The fintech sector itself is changing too, he says.
Although entrepreneurs have long targeted Wall Street firms with their innovations – dating all the way back to Bloomberg’s original computerized market data terminals in the early-1980s -- the natural progression of technology has accelerated in recent years, bringing mobile, tablet and other options to the wider world and putting pressure on financial firm to catch up and bring their notoriously conservative operations into the 21st century.

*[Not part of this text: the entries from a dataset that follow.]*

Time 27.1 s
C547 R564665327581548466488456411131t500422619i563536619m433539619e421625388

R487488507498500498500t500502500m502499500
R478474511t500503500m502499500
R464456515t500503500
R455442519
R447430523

“Like the consumerization of IT is a big trend now,” Neufeld says, “so are people saying, ‘OK, I can do this on my smartphone; why can’t I do this in my work?’ And so you’re going to see more of those Web-enabled platforms that are less expensive to build going on top of the already existing infrastructure, and for most companies that just means, you know, a website. It goes without saying that mobility is a big part of that. And the ‘bring your own device’ movement gets some of these consumer type of platforms that are already working in consumer markets and we can actually reposition them for the institutional side. Figure out licensing deals and ways to create a new source of revenue, which tends to be a lot higher than in the consumer space.”